Request for Comment Regarding: The Department of Labor (Department) in this document proposes amendments to the Investment Duties regulation under Title I of the Employee Retirement Income Security Act of 1974, as amended (ERISA), to clarify the application of ERISA’s fiduciary duties of prudence and loyalty to selecting investments and investment courses of action, including selecting qualified default investment alternatives, exercising shareholder rights, such as proxy voting, and the use of written proxy voting policies and guidelines.
As an organization that is driving the narrative about stakeholder capitalism, tracking American sentiment, and making the business case for prioritizing ESG, JUST Capital welcomes the DOL’s proposal. We believe there is a powerful business and investor case for company leadership on stakeholder issues. Our research and index performance supports this view.
The proposed rule reinforces the fact that the market, and Americans, are increasingly factoring ESG considerations into their investment decisions – and we know that ESG factors are material to financial performance. Morningstar data shows that asset flows into U.S. sustainable open-end and exchange traded funds reached a record $51.1 billion in 2020, up by more than double 2019’s total, and nearly 10 times higher than 2018 flows. We believe the DOL’s proposal is a step in the right direction to ensuring fiduciaries, and ultimately individuals, are able to fully and fairly seize the opportunity in this growth.
As ESG has become increasingly politicized, JUST Capital polling shows that the vast majority of Americans, regardless of political ideology, want companies to prioritize the same issues: paying a living wage, providing good jobs, cultivating a strong, diverse and inclusive workforce, and protecting workplace health and safety. The DOL’s new proposal is one way of helping drive capital to the companies leading on these and other important issues. Relatedly, we endorse the DOL’s removal of the restrictions on the use of ESG products as Qualified Default Investment Alternatives (QDIAs) – given that plan participants have the autonomy to opt into those or different investment vehicles. We agree wholeheartedly that workers and retirees should be able to make informed, values-aligned decisions about their retirement funds.

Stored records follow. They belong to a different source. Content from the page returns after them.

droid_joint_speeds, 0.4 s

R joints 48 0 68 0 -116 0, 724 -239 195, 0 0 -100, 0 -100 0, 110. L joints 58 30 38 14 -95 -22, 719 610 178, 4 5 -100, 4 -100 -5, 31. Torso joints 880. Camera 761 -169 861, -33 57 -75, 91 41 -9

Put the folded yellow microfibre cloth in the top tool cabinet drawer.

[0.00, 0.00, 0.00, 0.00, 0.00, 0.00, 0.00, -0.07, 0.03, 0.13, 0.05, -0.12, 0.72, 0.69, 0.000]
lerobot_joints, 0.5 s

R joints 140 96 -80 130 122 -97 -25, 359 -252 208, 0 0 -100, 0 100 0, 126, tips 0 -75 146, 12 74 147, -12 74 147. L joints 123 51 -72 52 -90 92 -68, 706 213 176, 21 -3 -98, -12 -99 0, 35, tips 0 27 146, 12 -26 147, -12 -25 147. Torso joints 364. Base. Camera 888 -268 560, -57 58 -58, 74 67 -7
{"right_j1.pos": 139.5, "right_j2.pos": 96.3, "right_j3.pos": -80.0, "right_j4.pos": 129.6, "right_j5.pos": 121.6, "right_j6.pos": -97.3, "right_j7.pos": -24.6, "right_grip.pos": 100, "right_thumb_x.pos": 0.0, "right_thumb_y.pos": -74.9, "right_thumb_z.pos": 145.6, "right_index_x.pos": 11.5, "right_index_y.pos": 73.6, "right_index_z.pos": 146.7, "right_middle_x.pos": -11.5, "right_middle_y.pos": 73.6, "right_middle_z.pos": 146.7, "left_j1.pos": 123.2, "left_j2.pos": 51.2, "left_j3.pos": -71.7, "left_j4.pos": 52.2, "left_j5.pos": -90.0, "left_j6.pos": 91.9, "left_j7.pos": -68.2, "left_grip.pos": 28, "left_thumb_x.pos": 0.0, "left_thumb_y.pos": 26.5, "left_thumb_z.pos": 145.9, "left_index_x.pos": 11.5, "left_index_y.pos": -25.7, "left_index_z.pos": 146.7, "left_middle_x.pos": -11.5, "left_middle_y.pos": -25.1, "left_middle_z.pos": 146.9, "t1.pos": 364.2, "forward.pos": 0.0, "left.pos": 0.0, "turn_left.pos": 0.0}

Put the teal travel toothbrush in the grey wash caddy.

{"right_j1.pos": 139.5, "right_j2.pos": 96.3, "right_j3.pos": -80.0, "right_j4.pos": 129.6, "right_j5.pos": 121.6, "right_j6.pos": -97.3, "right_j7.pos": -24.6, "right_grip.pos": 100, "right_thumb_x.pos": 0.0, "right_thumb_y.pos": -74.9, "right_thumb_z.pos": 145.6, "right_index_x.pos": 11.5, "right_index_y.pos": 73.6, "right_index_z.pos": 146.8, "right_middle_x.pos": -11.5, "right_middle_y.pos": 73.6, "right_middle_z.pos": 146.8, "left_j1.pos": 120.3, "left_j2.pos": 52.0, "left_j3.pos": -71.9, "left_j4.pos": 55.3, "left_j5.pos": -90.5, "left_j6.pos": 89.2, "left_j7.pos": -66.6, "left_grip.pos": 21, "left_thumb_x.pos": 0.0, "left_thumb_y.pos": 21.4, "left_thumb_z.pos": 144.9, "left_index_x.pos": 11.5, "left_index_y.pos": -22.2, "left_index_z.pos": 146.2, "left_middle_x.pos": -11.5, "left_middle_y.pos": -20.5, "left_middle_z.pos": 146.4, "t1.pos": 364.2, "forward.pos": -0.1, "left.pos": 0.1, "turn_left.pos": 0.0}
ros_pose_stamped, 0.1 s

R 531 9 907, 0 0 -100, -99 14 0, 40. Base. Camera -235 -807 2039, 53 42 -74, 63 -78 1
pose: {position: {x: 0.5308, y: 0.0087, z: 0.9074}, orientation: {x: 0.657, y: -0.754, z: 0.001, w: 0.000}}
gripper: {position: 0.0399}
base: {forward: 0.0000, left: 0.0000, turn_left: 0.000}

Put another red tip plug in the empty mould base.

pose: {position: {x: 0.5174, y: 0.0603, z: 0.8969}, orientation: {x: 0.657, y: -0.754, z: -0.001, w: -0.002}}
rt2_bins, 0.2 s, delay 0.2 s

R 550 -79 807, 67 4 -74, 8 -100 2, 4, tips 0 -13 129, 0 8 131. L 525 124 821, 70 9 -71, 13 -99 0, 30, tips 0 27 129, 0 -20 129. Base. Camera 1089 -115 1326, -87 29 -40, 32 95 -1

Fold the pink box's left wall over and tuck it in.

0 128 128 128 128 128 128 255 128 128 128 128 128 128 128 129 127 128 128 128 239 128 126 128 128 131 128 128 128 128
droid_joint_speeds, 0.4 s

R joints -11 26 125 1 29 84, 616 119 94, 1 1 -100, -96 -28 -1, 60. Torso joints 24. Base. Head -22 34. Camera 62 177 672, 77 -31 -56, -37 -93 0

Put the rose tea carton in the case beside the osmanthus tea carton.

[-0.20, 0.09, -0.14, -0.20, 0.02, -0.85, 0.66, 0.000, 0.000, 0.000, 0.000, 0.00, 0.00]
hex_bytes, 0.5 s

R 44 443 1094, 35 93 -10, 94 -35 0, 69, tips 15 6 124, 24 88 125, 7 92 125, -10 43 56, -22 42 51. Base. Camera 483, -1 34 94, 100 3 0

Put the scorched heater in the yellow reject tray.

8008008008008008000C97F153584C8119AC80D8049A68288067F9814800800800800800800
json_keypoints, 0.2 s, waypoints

The DOL is wise to ensure that Americans have access to prudent investment options that provide collateral benefits for workers, communities, and the environment.
We appreciate that the DOL’s proposal would reverse the detrimental provisions of two rules that the previous administration adopted in late 2020, Financial Factors in Selecting Plan Investments and Fiduciary Duties Regarding Proxy Voting and Shareholder Rights. Among the provisions of these rules is the untenable “pecuniary test” stating that a fiduciary can factor ESG-related benefits into deciding between competing investments only when the funds are “economically indistinguishable.” This provision, known as the “tie-breaker rule,” fails to acknowledge that climate and other ESG factors are themselves material financial risks to markets, and that they are “no different than any other ‘traditional’ material risk-return factors.” This and other burdensome rules have caused investor confusion, stifling fiduciaries and plan sponsors from considering ESG factors in their decision-making and proxy voting. Consequently, they have denied American workers and retirees access to ESG investment opportunities that offer competitive returns and reduce risks to their investments. Therefore, we celebrate that the proposed rule, consistent with the original spirit and intent of ERISA, would restore fiduciary authority to consider all relevant factors when choosing among available investment options.
Thank you for providing the opportunity to comment on a vital issue that has potential to help mitigate climate and other ESG risks, prove the business case for prioritizing ESG, and shift financial markets to better serve workers, communities, and the environment in alignment with Americans’ values.